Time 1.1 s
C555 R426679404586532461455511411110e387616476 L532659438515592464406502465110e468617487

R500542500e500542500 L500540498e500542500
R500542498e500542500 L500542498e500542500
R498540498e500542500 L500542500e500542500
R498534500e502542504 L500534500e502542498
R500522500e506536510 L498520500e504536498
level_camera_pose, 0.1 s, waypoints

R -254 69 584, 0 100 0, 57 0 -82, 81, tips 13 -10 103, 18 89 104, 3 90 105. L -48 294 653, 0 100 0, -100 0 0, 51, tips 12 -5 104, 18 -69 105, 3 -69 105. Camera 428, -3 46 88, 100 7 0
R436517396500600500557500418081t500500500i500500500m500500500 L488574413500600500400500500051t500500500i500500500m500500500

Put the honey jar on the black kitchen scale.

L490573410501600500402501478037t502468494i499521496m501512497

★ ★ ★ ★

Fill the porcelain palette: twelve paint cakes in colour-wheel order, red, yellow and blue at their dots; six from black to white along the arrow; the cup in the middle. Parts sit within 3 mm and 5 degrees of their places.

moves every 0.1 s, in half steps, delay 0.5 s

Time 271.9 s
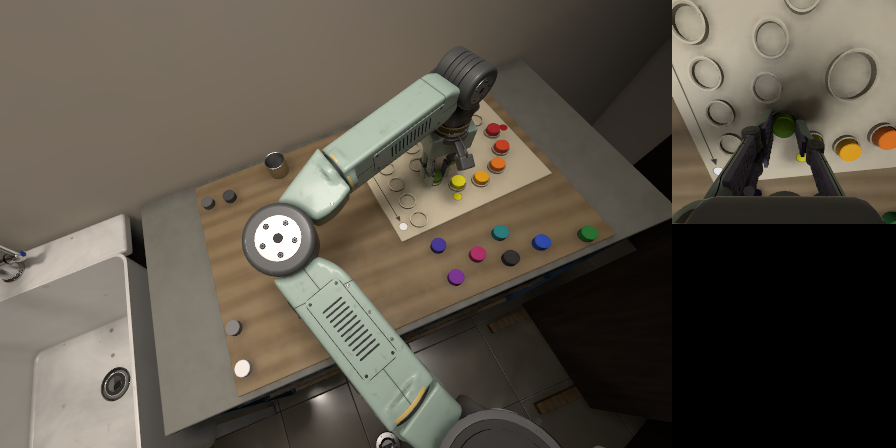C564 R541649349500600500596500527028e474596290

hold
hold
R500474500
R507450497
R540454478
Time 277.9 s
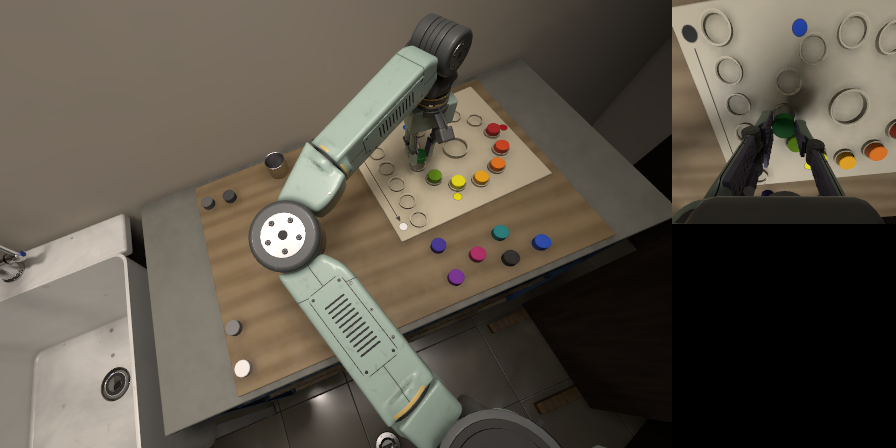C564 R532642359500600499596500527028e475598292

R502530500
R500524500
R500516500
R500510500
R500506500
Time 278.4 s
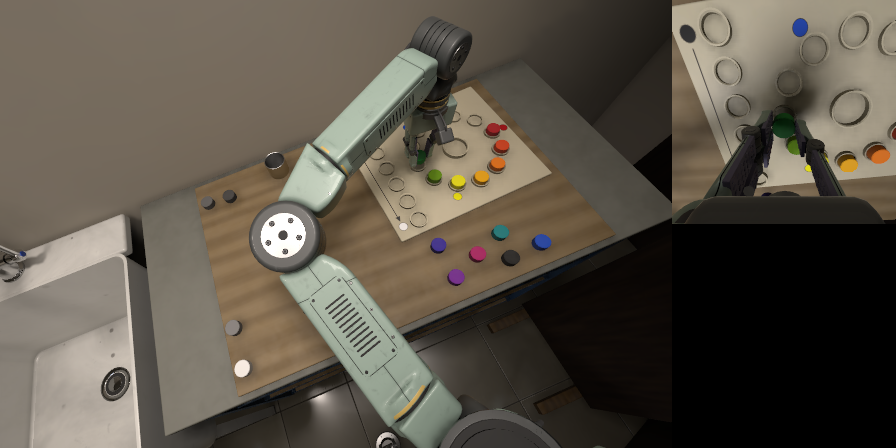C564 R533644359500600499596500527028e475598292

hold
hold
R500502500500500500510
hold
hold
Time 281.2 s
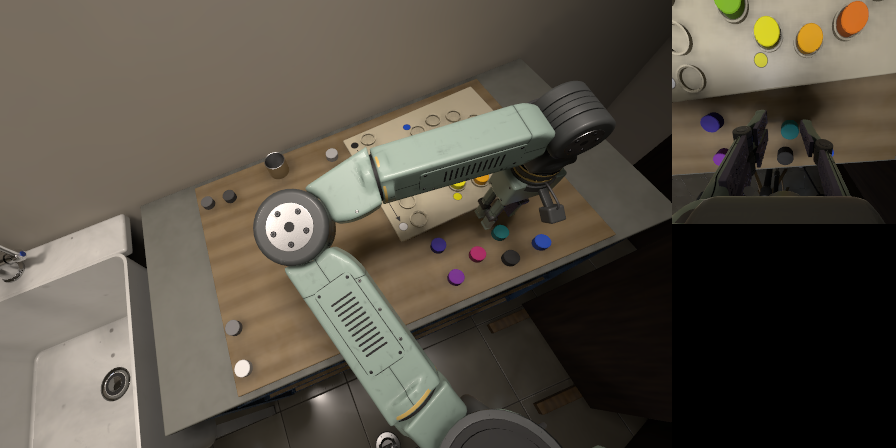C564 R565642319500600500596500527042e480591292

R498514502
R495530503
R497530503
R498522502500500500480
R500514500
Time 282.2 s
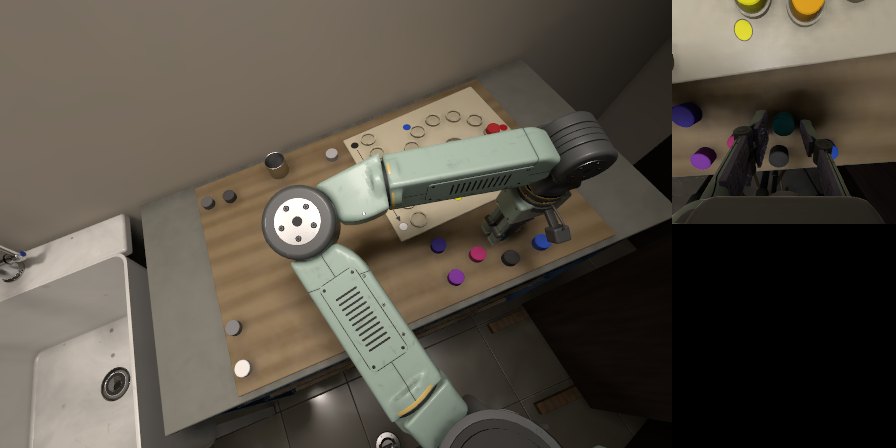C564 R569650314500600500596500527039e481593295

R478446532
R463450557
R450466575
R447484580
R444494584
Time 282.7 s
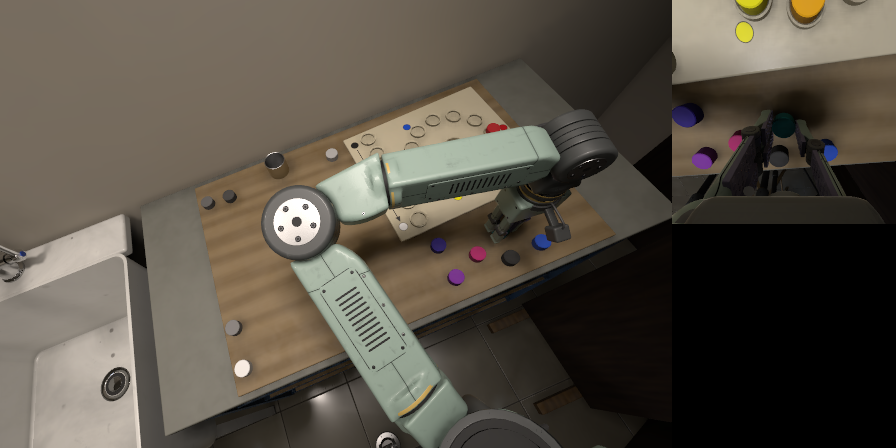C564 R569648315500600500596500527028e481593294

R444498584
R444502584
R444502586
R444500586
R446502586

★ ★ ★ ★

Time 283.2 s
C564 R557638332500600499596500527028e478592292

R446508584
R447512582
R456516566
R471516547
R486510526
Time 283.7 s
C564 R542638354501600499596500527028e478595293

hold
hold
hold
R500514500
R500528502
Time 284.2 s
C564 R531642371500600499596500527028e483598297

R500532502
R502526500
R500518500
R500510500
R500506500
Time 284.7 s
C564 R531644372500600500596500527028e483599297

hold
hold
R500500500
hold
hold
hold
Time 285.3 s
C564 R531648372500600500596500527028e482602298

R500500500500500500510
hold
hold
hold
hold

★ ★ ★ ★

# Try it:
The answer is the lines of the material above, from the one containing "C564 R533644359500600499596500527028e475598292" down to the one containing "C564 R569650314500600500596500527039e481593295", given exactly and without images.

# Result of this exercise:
C564 R533644359500600499596500527028e475598292

hold
hold
R500502500500500500510
hold
hold
Time 281.2 s
C564 R565642319500600500596500527042e480591292

R498514502
R495530503
R497530503
R498522502500500500480
R500514500
Time 282.2 s
C564 R569650314500600500596500527039e481593295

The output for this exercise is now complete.